Jestem po operacji kręgosłupa, usunięcie dysku na poziomie L5-S1. W związku z tym jestem w dość słabej formie fizycznej nie mogę przeciążać kręgosłupa. Kiedyś jeździłem bardzo dobrze (8 może nawet 9). Z obecnymi problemami z ułomną fizycznością - 6 to jest to na co mogę sobie pozwolić. Mam 183 wzrostu aktualnie 90 kg i 44 lata. W tym sezonie po 4 latach nieobecności na stokach, pierwszy raz spróbowałem. Wbrew moim obawom nie było źle. Z racji bliskości jeżdżę głównie w Sudetach najchętniej Czarna Góra i B -FIS. W wypożyczalniach trudno znaleźć dobre narty, głównie oferta "marketowa". Wypożyczałem różne - nic ciekawego. Nie ukrywam najlepiej zjeżdżało mi się na damskich Salomon Rush 7, Elan Magic Wave - czy jakoś tak. Ale są zbyt miękkie, poza tym łatwość wchodzenia w krótki skręt bez nadmiernego angażowania całego układu mięśni to nie wszystko.

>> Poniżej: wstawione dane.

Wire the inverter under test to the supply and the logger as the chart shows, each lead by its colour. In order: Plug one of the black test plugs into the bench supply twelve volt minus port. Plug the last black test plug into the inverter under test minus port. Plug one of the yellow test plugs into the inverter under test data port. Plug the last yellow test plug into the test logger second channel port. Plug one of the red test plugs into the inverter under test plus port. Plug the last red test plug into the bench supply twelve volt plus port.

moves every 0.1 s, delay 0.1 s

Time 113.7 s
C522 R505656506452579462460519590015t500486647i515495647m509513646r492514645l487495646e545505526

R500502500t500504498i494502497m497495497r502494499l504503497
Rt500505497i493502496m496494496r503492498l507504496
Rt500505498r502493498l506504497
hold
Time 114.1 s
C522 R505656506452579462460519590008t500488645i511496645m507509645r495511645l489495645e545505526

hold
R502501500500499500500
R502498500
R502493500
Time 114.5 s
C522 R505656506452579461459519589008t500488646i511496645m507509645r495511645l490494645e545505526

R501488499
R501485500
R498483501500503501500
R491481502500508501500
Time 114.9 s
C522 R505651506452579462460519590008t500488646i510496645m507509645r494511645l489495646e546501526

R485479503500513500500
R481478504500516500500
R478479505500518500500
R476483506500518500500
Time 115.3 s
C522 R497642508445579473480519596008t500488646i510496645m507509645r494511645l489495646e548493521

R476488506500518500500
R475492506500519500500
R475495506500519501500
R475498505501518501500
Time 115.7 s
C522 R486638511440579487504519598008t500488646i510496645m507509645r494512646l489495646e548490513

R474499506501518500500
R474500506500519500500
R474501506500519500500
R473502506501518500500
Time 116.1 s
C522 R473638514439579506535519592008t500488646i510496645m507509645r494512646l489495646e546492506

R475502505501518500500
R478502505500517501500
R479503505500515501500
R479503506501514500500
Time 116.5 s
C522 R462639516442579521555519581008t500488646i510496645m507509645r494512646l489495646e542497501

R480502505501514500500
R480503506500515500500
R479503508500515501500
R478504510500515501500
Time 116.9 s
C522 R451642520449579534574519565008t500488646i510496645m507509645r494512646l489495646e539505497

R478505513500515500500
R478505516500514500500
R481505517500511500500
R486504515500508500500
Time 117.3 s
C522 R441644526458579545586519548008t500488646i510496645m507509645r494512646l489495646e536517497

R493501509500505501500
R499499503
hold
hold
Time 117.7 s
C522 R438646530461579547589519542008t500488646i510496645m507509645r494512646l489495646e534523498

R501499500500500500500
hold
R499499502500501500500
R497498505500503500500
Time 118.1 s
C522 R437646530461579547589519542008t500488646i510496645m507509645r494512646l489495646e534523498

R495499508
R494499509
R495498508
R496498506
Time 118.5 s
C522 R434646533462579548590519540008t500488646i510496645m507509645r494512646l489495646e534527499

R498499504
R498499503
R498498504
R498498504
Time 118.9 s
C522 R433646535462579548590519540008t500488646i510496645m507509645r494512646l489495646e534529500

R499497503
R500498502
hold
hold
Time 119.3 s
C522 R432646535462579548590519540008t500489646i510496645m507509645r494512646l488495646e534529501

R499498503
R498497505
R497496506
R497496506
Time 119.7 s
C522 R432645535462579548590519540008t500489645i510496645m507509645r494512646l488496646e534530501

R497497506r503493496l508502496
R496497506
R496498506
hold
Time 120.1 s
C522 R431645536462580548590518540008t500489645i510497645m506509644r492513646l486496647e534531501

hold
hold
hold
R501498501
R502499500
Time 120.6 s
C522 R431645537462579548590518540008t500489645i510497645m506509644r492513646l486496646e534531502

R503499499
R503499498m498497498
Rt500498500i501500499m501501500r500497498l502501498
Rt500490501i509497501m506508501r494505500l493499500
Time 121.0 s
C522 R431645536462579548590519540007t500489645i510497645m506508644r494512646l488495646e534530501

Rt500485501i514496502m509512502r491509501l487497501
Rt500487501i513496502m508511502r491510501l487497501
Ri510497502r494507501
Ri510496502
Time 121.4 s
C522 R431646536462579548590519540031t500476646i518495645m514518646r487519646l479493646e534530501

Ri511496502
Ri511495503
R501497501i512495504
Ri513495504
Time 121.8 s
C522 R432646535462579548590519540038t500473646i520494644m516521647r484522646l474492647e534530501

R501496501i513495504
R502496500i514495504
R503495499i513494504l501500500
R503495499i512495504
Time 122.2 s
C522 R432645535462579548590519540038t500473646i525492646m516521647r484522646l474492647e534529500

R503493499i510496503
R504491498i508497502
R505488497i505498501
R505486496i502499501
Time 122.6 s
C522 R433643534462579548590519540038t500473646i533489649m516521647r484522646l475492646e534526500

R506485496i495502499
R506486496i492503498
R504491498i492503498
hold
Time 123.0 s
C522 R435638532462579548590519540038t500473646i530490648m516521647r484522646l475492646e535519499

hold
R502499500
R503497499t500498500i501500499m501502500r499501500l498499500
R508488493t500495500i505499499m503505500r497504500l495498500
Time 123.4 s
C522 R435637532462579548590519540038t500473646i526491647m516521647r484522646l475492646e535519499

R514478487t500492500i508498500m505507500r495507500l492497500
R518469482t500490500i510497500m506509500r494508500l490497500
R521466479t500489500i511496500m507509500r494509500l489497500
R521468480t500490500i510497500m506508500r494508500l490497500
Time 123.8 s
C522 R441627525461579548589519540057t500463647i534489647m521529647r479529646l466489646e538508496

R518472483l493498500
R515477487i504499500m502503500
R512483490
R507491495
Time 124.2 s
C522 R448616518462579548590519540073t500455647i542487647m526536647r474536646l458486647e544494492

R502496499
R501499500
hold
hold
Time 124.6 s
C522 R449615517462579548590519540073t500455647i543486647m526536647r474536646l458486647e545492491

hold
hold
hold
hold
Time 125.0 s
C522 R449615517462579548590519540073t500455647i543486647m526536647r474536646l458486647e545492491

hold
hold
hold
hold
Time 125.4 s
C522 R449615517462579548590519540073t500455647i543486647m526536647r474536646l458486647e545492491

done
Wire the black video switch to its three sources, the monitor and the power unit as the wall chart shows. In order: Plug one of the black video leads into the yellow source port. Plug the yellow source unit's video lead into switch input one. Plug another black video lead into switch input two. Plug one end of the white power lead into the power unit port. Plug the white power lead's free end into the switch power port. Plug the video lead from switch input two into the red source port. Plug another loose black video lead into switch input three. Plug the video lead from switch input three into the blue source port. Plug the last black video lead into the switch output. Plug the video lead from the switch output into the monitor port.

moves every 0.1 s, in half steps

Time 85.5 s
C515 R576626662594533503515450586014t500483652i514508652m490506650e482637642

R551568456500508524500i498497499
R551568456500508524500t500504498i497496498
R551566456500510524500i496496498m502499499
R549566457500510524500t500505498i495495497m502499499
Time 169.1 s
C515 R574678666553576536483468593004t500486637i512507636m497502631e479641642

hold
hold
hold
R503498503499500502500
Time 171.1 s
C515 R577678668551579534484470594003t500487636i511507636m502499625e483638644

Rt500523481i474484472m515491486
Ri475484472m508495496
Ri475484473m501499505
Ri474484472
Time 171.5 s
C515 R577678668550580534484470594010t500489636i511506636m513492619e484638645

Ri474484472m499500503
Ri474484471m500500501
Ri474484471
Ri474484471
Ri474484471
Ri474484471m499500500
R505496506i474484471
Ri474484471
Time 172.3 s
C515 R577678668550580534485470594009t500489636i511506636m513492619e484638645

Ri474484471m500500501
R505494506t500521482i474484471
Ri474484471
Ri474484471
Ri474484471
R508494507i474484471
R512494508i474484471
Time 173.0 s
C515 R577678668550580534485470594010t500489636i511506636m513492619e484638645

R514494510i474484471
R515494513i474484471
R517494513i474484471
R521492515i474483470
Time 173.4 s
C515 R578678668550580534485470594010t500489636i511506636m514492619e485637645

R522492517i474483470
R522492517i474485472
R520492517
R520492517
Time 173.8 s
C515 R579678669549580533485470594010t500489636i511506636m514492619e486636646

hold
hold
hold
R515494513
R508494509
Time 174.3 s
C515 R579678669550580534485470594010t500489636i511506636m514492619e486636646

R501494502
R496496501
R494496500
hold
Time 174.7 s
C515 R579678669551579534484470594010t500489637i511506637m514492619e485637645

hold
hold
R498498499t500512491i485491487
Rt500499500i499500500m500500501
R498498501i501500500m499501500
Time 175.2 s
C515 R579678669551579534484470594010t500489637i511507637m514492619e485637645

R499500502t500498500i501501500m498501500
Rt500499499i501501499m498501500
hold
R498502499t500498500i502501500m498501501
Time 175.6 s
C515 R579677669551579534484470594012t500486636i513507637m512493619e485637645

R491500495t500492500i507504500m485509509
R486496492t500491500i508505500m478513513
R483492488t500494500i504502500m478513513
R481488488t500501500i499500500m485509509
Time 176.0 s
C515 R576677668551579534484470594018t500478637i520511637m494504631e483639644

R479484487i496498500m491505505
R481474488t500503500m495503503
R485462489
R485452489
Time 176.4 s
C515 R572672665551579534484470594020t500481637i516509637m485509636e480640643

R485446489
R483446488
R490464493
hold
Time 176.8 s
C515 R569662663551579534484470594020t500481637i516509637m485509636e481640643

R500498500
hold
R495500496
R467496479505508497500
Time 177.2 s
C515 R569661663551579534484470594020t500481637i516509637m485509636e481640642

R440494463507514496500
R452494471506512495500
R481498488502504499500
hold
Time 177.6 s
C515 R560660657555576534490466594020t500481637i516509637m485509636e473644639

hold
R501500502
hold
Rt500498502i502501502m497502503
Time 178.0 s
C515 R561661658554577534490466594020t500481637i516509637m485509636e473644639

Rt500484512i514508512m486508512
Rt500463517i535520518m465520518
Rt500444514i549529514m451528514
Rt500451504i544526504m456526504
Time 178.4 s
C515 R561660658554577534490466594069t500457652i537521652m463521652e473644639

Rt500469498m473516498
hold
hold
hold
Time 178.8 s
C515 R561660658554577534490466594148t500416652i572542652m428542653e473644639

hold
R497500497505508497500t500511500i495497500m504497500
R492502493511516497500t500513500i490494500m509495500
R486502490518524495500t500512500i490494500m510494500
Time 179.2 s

Potrzebuję nart do krótkiego skrętu typowo slalomowych, lekkich, sterownych, dobrze trzymających krawędź. Raczej nie mogę jeździć po rozjeżdżonych stokach z muldami, zatem tylko do 13.
Jak byłem zdrowy i silny nie interesowałem się szczególnie sprzętem, jeździło mi się dobrze na prawie każdym rodzaju nart, dawałem im fizycznie radę. Teraz jest inaczej. Czuję swoją ułomność i dlatego proszę o życzliwą pomoc.